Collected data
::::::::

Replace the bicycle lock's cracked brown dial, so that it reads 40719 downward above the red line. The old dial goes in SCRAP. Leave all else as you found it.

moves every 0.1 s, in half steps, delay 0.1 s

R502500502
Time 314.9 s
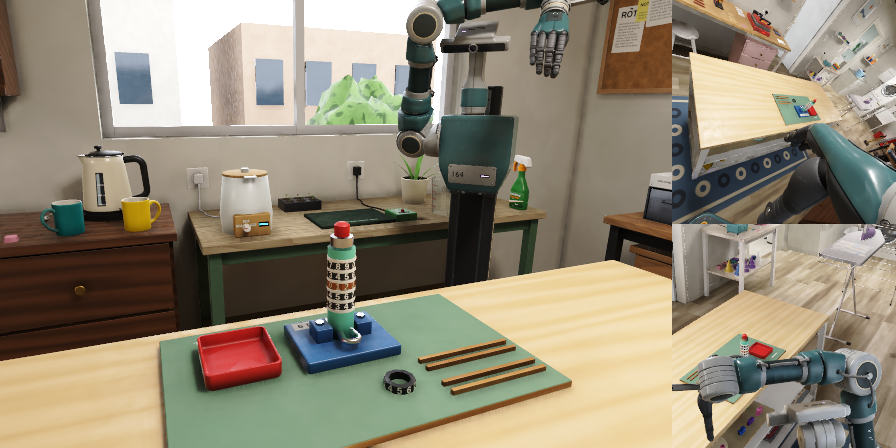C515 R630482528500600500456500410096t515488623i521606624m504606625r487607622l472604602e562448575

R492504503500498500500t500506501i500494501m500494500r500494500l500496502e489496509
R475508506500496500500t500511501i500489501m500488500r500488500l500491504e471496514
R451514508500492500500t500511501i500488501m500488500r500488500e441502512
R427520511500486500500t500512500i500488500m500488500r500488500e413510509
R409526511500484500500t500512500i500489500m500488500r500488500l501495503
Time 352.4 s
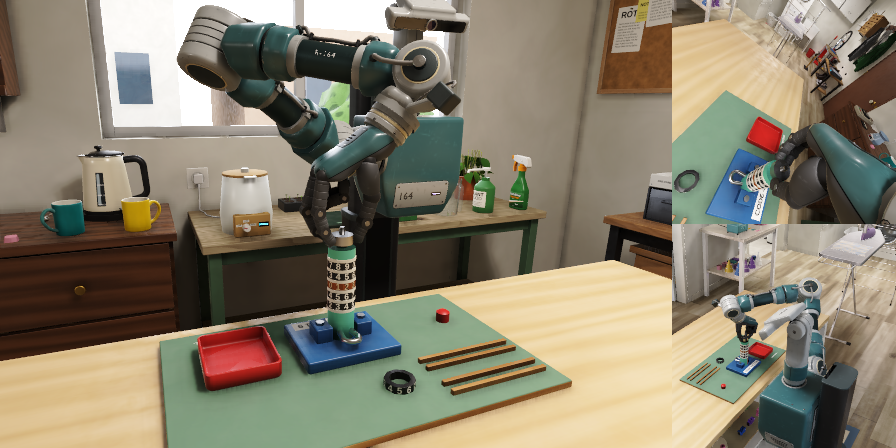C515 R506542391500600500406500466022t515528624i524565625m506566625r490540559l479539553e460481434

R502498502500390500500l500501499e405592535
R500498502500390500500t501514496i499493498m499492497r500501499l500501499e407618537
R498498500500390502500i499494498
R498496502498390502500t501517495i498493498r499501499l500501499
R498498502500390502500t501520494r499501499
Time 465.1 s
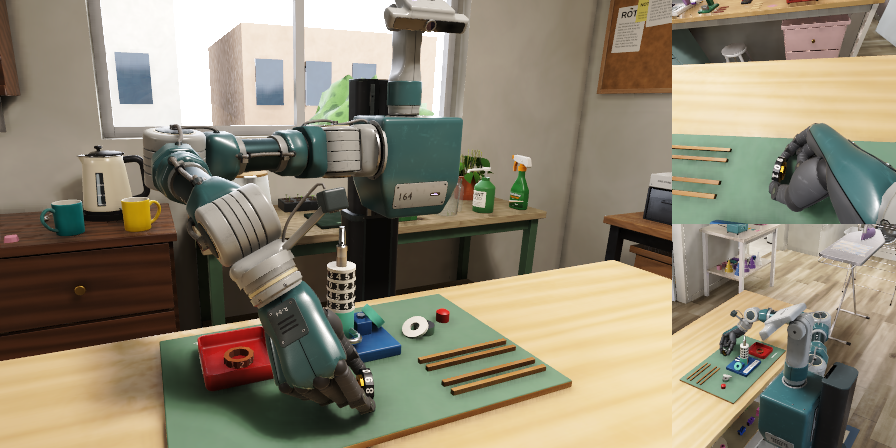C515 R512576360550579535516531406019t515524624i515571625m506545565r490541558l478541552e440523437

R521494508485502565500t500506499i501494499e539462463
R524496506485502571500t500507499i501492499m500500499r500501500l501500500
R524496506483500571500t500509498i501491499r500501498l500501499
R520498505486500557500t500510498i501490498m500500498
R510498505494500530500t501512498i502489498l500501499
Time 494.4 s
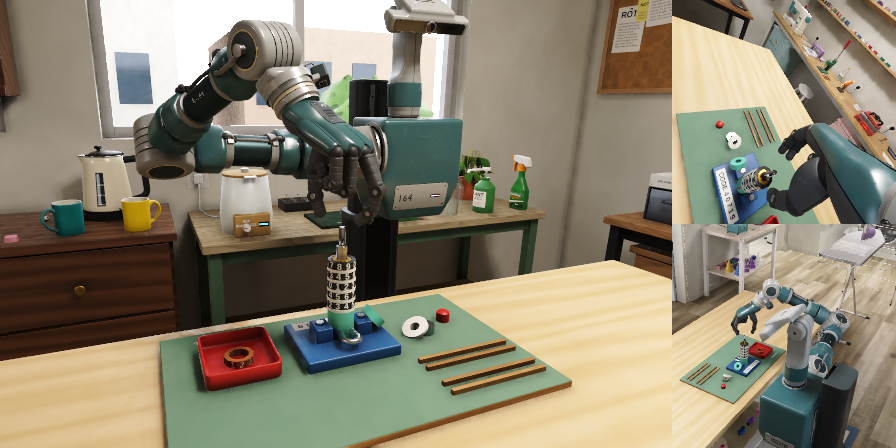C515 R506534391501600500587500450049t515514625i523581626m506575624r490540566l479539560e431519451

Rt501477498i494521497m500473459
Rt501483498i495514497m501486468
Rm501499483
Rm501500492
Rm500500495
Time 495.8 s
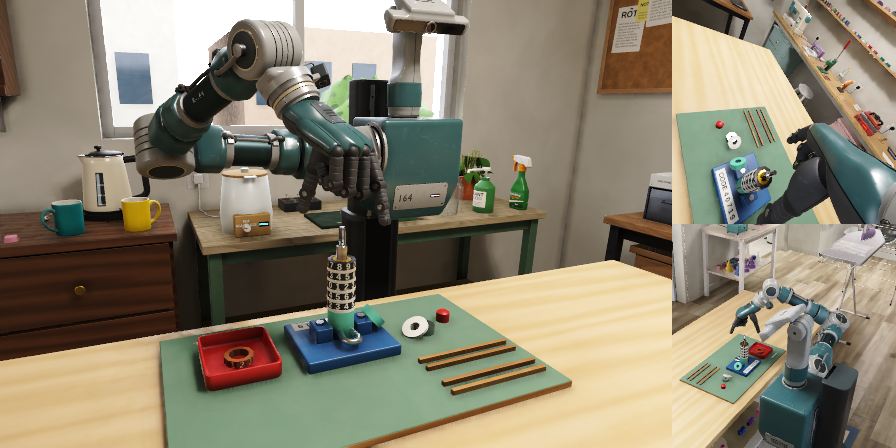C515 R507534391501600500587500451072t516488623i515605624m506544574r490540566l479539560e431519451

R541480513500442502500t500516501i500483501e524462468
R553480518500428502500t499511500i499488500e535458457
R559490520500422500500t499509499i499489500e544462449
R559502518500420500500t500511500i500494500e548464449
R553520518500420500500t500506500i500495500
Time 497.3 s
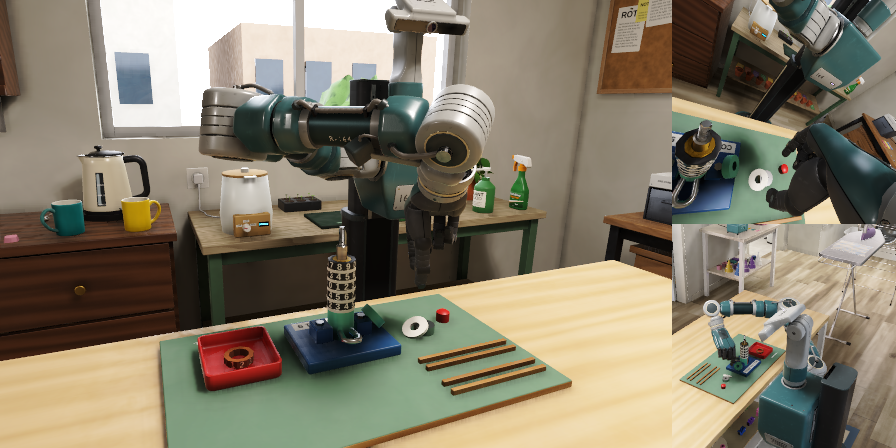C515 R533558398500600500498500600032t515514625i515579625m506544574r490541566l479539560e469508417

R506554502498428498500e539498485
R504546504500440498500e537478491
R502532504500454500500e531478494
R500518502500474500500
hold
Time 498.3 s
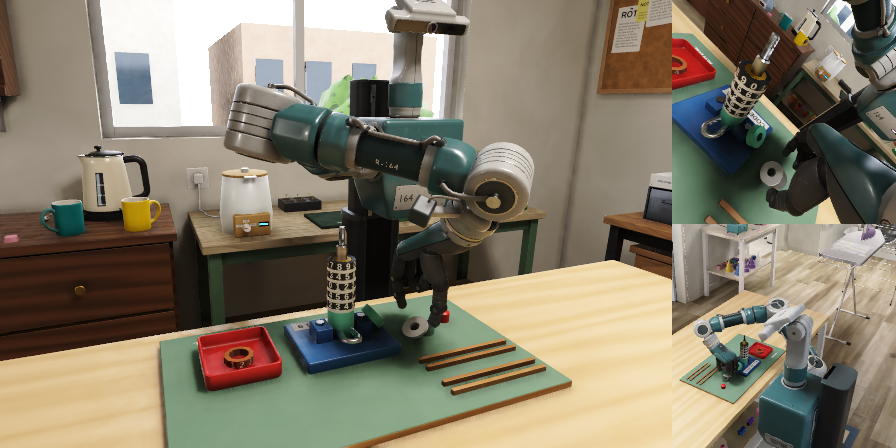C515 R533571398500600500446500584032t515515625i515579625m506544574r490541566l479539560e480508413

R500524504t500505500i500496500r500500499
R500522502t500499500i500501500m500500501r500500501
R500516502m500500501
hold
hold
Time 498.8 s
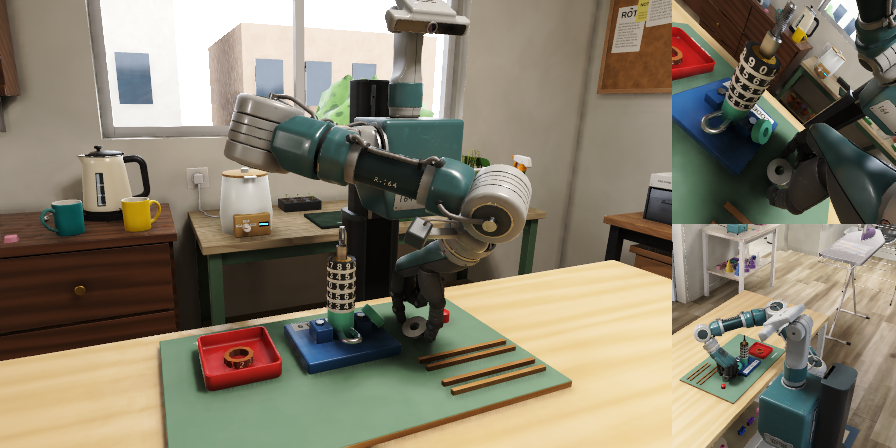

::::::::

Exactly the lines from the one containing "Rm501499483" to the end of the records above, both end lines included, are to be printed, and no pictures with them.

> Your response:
Rm501499483
Rm501500492
Rm500500495
Time 495.8 s
C515 R507534391501600500587500451072t516488623i515605624m506544574r490540566l479539560e431519451

R541480513500442502500t500516501i500483501e524462468
R553480518500428502500t499511500i499488500e535458457
R559490520500422500500t499509499i499489500e544462449
R559502518500420500500t500511500i500494500e548464449
R553520518500420500500t500506500i500495500
Time 497.3 s
C515 R533558398500600500498500600032t515514625i515579625m506544574r490541566l479539560e469508417

R506554502498428498500e539498485
R504546504500440498500e537478491
R502532504500454500500e531478494
R500518502500474500500
hold
Time 498.3 s
C515 R533571398500600500446500584032t515515625i515579625m506544574r490541566l479539560e480508413

R500524504t500505500i500496500r500500499
R500522502t500499500i500501500m500500501r500500501
R500516502m500500501
hold
hold
Time 498.8 s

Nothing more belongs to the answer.